Nach der Eröffnung der Veranstaltung durch François Geinoz, richtete Bundesrat Ueli Maurer einen Grussbotschaft an alles Anwesenden – per Video. Er betonte die Wichtigkeit der gemeinnützigen Organisationen und bedankte sich für deren Engagement.
proFonds informiert
Über die generelle Entwicklung des Stiftungssektors in der Schweiz informierte Harold Grüninger von proFonds. Dabei erwähnte er, dass das Handelsregister per 1. Januar 2020, rund 13’300 klassische Stiftungen zählte. Das bedeutet, im Im Vergleich zum Vorjahr resultierte bei 349 Neuerrichtungen und 216 Liquidationen ein Plus von 133 Stiftungen. Den grössten Zuwachs verzeichneten die Kantonen Genf, Zug und Wallis. Wobei er feststellte, dass die Welle von neuen Krypto-Stiftungen abgeebbt sei, so unverhofft wie sie gekommen sei. Christoph Degen, Geschäftsführer von proFonds und Sebastian Rieger von proFonds erläuterten aktuelle rechtliche und steuerliche Entwicklungen im Stiftungssektor und Gemeinnützigkeitsbereich. Konkret sprachen sie über die Herausforderungen für gemeinnützige Stiftungen in Krisenzeiten, welche Möglichkeiten sie bei finanzieller Schieflage haben oder wie sie reagieren können, wenn sie aufgrund der Krise den Stiftungszweck nicht mehr erfüllen können. Auch griffen Sie aktuelle politische Geschäfte auf. Sie informierten über den Stand beim neuen Datenschutzgesetz und dessen möglichen Folgen für den Stiftungssektor. Bezüglich Parlamentarischer Initiative Luginbühl – mit Erneuerungen im Stiftungsrecht sollte sie den Stiftungsstandort Schweiz stärken – zeigten sie die nächsten Schritt auf. Ganz aktuell war die Motion Noser. Der Bundesrat hatte diese kurz vor dem Stiftungstag abgelehnt. Die Motion stellte die Steuerbefreiung wegen Gemeinnützigkeit beim Einsatz von Mittel für politisches Engagement in Frage.

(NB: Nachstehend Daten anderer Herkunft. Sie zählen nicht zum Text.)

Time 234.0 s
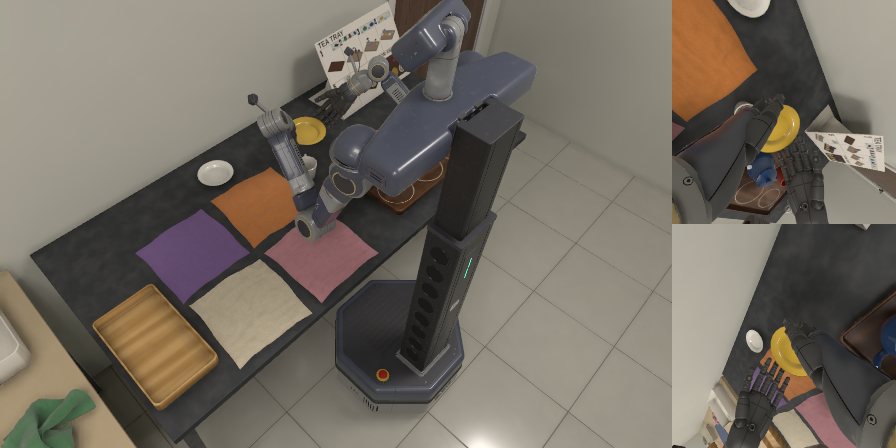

Michael Harr, Geschäftsleiter Pro Senectute beider Basel aufgezeigt hatte, welche Chancen sie in der Krise nutzen und welche Solidarität sie erfahren. Mit den Resultaten des ersten Schweizer Stiftungsbarometers stellte Martina Benz, Redakteurin DIE STIFTUNG Schweiz, das Befinden der Stiftungslandschaft vor. Über die Situation am Spendenmarkt sprach Sibylle Spengler, Präsidentin Swissfundraising. Mit eindrücklichen Zahlen zeigte sie die Verankerung des Spendens in der Schweiz: 84 Prozent aller Haushalte spenden. Und es gibt Potenzial im Erbschaftsmarkt: 65 Milliarden Franken werden jährlich vererbt, wovon ein Prozent an Stiftungen fliessen.

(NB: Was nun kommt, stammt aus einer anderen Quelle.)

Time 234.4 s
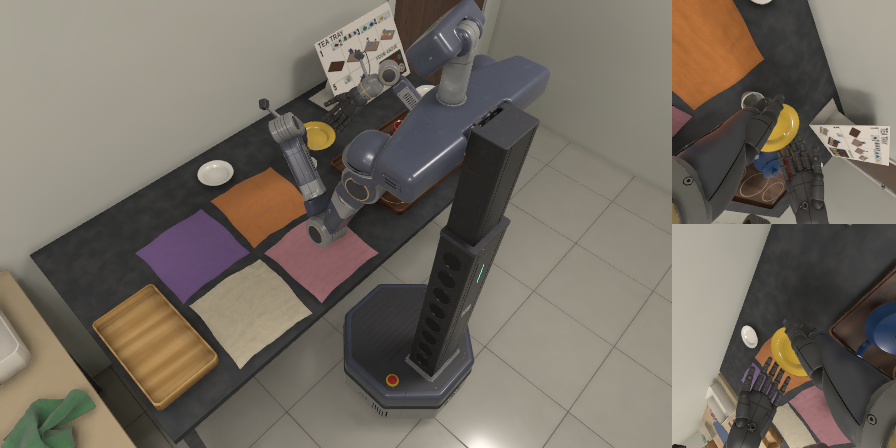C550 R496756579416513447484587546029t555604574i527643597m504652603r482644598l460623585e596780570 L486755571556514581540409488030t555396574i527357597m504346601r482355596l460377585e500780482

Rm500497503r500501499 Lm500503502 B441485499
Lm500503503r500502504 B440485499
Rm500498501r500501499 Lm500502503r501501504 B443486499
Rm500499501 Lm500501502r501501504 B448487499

Die Stiftungswelt wird digital
Potenzial sieht Peter Buss, Gründer und Geschäftsführer Philanthropy Services AG / StiftungSchweiz, Herausgeber von The Philanthropist insbesondere in der Digitalisierung. Er zeigte anhand von Fallbeispielen, welche digitalen Services bereits existieren. Mit Blick auf andere Lebensbereiche machte er das enorme Potenzial für Stiftungen sichtbar. Obschon online kaufen allgegenwärtig ist, beträgt der Anteil beim Spenden gerade drei Prozent. Bester Beweis, wie schnell digitale Lösungen einen Gewinn bringen, war der gelungene erste virtuelle Stiftungstag, der trotz Krise einen Austausch der Branche ermöglichte. Denn, wie Schwester Ariane sagt, was sie in der aktuellen Situation gelernt habe: «flexibel sein und immer wieder neue Antworten finden. Die Krise ist noch nicht vorbei.»